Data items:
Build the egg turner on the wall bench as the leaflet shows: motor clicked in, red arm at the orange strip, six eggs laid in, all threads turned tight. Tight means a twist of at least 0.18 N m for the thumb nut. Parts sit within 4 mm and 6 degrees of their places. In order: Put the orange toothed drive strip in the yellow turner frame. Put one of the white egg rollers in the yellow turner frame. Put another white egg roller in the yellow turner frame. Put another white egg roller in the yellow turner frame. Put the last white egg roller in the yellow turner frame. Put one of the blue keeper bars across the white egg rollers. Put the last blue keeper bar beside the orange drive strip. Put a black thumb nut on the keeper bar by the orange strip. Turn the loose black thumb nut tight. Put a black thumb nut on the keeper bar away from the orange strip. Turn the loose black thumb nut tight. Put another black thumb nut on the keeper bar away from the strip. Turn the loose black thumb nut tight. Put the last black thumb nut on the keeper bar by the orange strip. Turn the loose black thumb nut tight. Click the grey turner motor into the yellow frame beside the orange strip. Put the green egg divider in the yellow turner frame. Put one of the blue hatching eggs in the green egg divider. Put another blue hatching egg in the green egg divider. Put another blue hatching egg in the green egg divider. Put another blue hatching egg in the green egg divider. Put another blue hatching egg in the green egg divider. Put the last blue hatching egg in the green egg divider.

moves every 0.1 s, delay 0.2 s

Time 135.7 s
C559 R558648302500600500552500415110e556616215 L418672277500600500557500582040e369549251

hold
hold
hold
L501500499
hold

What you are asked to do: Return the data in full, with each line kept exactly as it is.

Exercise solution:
Build the egg turner on the wall bench as the leaflet shows: motor clicked in, red arm at the orange strip, six eggs laid in, all threads turned tight. Tight means a twist of at least 0.18 N m for the thumb nut. Parts sit within 4 mm and 6 degrees of their places. In order: Put the orange toothed drive strip in the yellow turner frame. Put one of the white egg rollers in the yellow turner frame. Put another white egg roller in the yellow turner frame. Put another white egg roller in the yellow turner frame. Put the last white egg roller in the yellow turner frame. Put one of the blue keeper bars across the white egg rollers. Put the last blue keeper bar beside the orange drive strip. Put a black thumb nut on the keeper bar by the orange strip. Turn the loose black thumb nut tight. Put a black thumb nut on the keeper bar away from the orange strip. Turn the loose black thumb nut tight. Put another black thumb nut on the keeper bar away from the strip. Turn the loose black thumb nut tight. Put the last black thumb nut on the keeper bar by the orange strip. Turn the loose black thumb nut tight. Click the grey turner motor into the yellow frame beside the orange strip. Put the green egg divider in the yellow turner frame. Put one of the blue hatching eggs in the green egg divider. Put another blue hatching egg in the green egg divider. Put another blue hatching egg in the green egg divider. Put another blue hatching egg in the green egg divider. Put another blue hatching egg in the green egg divider. Put the last blue hatching egg in the green egg divider.

moves every 0.1 s, delay 0.2 s

Time 135.7 s
C559 R558648302500600500552500415110e556616215 L418672277500600500557500582040e369549251

hold
hold
hold
L501500499
hold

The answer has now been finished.